Kritiker mögen jetzt einwenden, dass der Mac App Store den Anwendern mehr Sicherheit vor Viren und anderer Malware verschafft. Auch das sehe ich kritisch. Sieht Apple trotz mantraartiger Verneinung eine solche Gefahr auf sich zurollen? Selbst wenn, dann wäre ein solches Vorgehen nur ein sehr schwacher Versuch dies zu verhindern. Ein Sicherheitsmodell des Betriebssystems welches auf die Kontrolle der darauf installierbaren Anwendungen setzt ist den Programmcode nicht wert mit dem es implementiert wurde. Im weitesten Sinne ist es „Security through Obscurity“ und wie die Vergangenheit lehrt, hat das noch nie gut funktioniert.
Zudem verhindert der Mac App Store wie schon beim iPhone schnelle Updates. Selbst kritische Fixes für Sicherheitslücken müssen erst den mitunter langwierigen Review-Prozess durchlaufen bis Apple das Update freigibt, was der Sicherheit zusätzlich abträglich ist.
Entmündigung des Anwenders
Ich habe die Befürchtung, dass der Mac App Store zu einer schleichenden Entmündigung des Anwenders führen wird. Apple kontrolliert zukünftig noch stärker welche Anwendungen wir auf unseren Rechnern installieren. Flog eine schlechte Anwendung früher bestenfalls gleich wieder in den Papierkorb, so entscheidet zukünftig erst einmal Apple was gut und was schlecht ist. Freuen dürfen wir uns wohl daher auch zukünftig über Meldungen, in denen von einer Ablehnung aufgrund der „Duplikation von Funktionalität“ berichtet wird.

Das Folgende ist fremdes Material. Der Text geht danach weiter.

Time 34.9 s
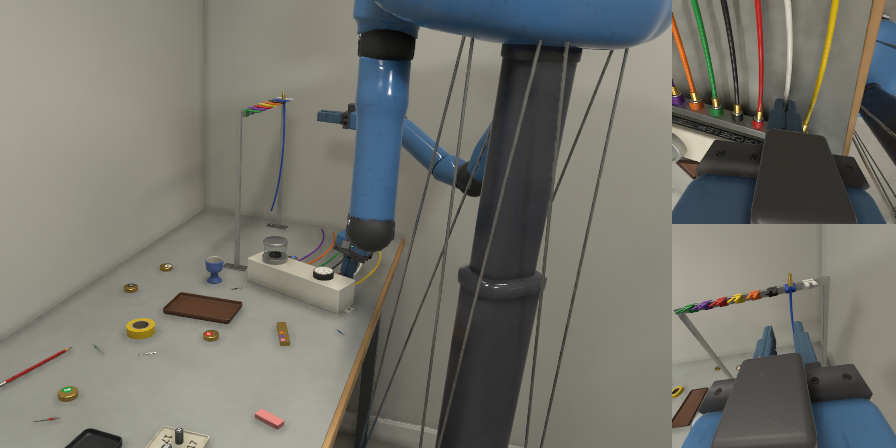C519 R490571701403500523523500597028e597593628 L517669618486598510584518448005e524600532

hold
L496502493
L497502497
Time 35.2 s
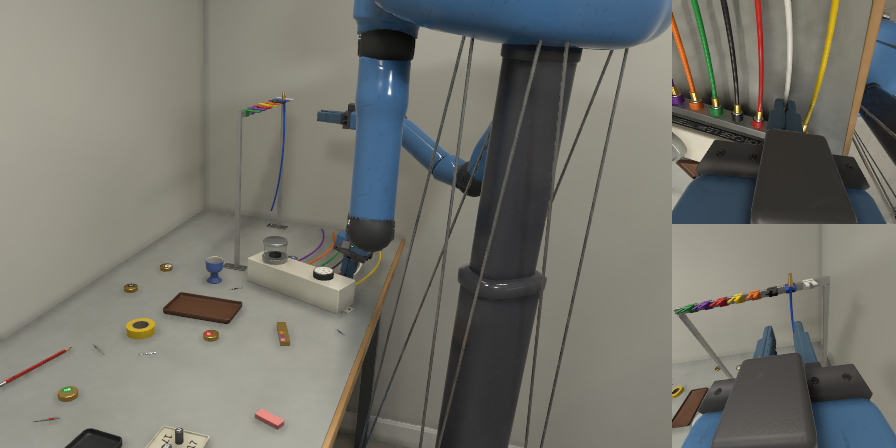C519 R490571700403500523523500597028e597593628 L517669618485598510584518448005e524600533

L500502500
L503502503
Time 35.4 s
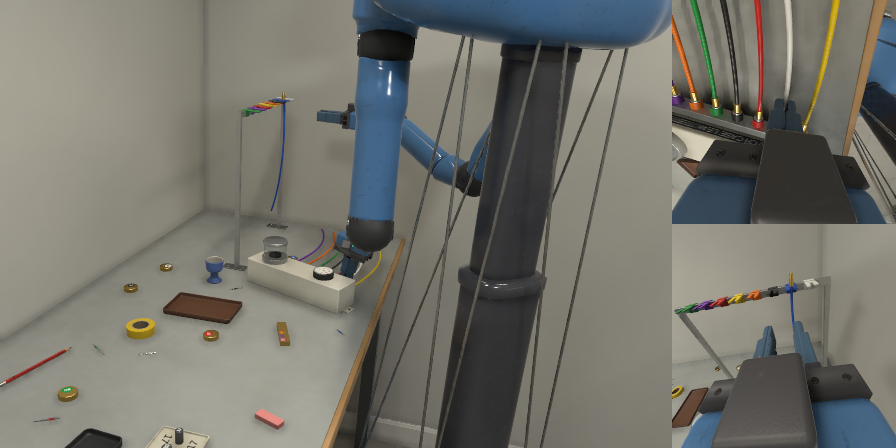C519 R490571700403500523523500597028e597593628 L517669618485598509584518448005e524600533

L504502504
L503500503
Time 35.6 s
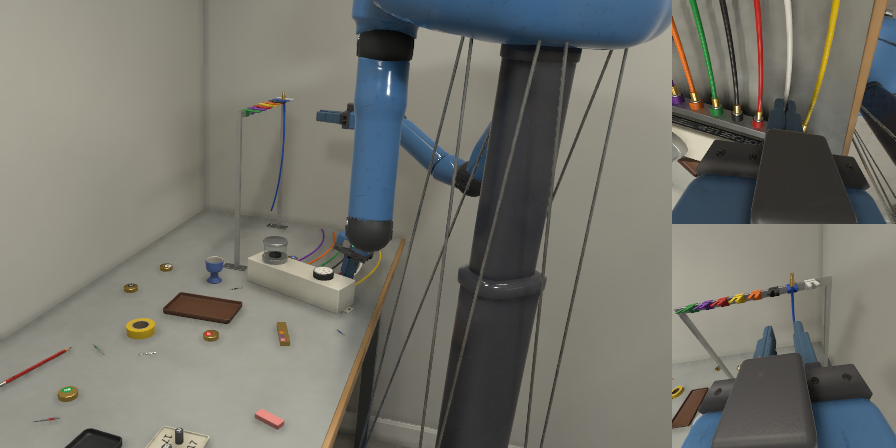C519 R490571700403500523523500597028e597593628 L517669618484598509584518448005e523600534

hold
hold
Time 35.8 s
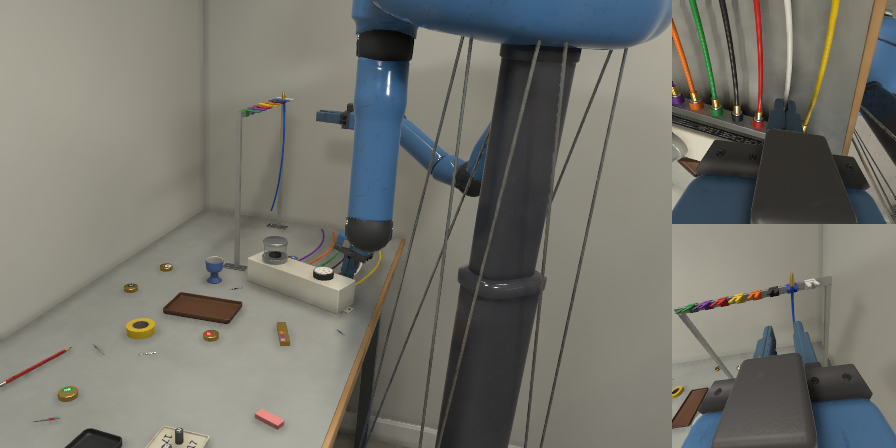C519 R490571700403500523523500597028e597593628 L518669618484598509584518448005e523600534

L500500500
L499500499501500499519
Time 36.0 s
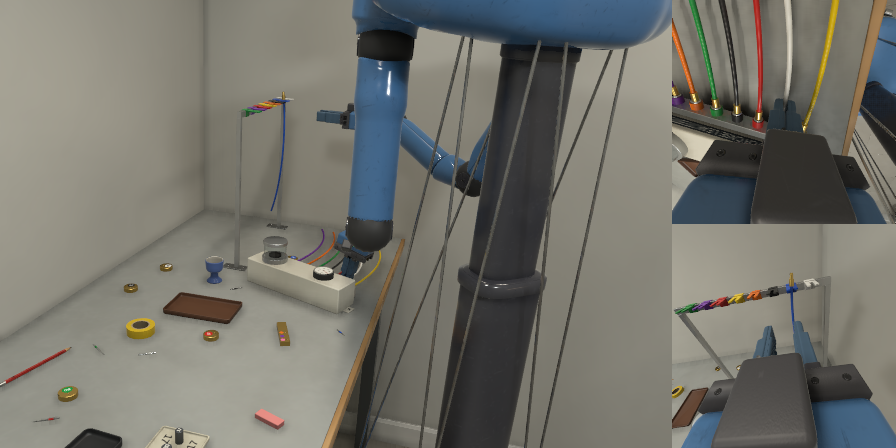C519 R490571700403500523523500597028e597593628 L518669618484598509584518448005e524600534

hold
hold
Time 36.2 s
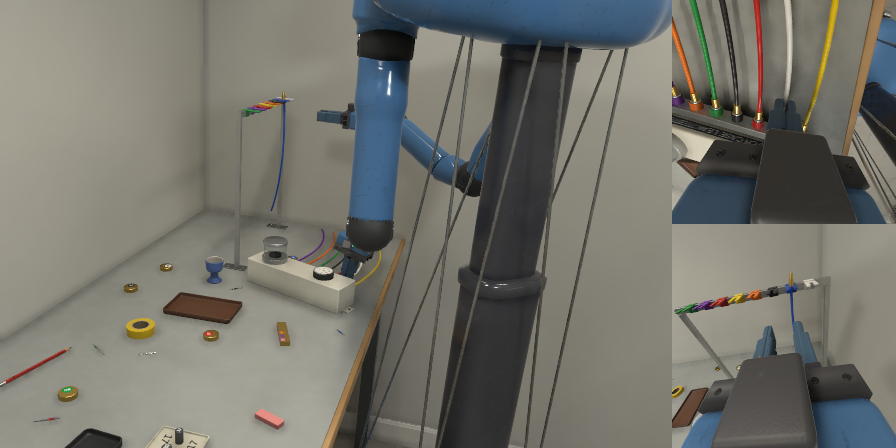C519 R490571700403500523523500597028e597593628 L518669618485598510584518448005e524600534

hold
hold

Dabei beruhigt es auch nicht, dass diejenigen unter uns die finden, dass die Hardware die sie bezahlt haben auch ihnen gehört und sie daher damit machen können was sie möchten, schon irgendwie einen „Jailbreak“ finden werden, wenn man dann liest, dass in Niedersachsen die Polizei gegen Jailbreaker ermittelt.
Fazit
Wieviel Entmündigung bzw. Enteignung ist der Anwender bereit für Bequemlichkeit hinzunehmen? Blickt man z. B. auf die Datenschutzproblematik bei Facebook und den trotzdem ungebrochen hohen Zulauf an neuen Mitgliedern, dann ahnt man beim Mac App Store nichts Gutes. In einem solchen Szenario würde ich dann wohl Abschied vom Mac nehmen müssen. Wieviele Anwender würden folgen?